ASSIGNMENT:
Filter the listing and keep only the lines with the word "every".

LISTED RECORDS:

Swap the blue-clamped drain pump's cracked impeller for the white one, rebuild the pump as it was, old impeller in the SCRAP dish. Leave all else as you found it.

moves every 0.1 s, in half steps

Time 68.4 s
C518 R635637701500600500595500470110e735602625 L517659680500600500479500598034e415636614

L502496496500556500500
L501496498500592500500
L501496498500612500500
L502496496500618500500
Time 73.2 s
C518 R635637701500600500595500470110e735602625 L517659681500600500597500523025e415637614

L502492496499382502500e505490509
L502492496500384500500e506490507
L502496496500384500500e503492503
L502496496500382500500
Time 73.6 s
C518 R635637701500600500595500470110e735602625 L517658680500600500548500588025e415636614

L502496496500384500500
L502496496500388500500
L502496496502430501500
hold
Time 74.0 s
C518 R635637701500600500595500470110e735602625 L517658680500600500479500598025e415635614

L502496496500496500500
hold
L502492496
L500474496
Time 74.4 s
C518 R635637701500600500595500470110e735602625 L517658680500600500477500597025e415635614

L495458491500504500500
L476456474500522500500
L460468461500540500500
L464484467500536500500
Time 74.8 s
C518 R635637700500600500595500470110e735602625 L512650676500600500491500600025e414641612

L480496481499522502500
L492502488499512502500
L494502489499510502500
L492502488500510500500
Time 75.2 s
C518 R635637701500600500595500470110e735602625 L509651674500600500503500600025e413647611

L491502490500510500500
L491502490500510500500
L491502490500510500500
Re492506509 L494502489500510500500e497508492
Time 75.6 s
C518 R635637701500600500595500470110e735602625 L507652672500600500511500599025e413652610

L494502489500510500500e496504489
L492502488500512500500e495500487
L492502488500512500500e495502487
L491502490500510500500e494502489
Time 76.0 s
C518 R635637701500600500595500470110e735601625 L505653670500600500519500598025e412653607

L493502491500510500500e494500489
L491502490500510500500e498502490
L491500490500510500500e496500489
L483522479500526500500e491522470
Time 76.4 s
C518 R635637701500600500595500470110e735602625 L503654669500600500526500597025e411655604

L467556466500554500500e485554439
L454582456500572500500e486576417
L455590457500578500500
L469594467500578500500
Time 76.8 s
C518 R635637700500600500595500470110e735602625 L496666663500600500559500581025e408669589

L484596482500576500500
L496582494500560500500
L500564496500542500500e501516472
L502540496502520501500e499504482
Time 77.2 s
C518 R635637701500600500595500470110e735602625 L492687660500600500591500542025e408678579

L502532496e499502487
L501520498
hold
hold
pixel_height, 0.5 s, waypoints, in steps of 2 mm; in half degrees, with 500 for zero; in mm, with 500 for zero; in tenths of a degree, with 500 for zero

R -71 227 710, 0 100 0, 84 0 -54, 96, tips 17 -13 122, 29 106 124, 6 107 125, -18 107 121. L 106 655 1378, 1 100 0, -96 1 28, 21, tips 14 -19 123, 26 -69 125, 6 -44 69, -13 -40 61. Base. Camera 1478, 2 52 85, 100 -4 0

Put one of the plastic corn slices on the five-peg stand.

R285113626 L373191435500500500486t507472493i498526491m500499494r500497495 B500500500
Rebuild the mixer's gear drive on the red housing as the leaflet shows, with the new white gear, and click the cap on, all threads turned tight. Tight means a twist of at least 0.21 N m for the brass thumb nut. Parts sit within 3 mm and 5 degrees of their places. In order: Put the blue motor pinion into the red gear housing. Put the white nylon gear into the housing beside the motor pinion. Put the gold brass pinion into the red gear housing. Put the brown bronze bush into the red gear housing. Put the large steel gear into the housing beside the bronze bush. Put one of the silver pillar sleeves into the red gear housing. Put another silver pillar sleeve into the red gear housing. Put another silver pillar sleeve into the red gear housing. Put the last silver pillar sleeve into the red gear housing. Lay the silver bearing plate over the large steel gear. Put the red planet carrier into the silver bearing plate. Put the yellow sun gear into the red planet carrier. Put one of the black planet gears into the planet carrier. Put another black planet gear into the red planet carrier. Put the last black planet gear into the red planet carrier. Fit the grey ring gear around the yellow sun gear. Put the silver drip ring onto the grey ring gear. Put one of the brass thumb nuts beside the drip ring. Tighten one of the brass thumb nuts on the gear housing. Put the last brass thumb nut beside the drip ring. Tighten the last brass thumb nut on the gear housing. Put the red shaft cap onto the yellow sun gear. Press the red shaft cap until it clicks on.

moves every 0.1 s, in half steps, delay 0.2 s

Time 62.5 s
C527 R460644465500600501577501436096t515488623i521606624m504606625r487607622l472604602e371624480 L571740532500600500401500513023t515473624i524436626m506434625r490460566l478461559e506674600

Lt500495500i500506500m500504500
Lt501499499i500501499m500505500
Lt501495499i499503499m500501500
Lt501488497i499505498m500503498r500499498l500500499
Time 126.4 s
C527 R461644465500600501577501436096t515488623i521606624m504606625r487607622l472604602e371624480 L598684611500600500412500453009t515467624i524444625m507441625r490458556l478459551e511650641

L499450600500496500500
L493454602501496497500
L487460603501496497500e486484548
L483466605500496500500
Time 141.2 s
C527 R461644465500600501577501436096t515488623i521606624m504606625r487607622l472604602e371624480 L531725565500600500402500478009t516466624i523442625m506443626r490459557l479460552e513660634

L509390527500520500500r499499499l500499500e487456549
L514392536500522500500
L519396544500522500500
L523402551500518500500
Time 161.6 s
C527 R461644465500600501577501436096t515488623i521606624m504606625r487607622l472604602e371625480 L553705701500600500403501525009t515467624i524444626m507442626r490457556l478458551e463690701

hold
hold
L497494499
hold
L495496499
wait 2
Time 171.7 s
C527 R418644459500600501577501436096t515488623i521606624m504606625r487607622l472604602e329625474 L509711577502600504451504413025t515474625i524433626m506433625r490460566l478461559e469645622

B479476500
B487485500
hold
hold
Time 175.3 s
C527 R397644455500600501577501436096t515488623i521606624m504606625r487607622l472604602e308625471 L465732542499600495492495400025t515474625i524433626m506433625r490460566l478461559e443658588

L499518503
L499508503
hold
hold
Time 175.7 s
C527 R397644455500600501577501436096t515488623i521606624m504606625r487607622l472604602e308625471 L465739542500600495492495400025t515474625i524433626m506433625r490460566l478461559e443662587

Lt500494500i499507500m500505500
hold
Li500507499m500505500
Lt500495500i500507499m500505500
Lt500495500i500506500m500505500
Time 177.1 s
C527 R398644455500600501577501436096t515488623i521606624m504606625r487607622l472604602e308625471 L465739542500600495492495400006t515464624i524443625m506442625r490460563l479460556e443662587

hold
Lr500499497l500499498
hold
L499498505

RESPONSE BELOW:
moves every 0.1 s, in half steps
moves every 0.1 s, in half steps, delay 0.2 s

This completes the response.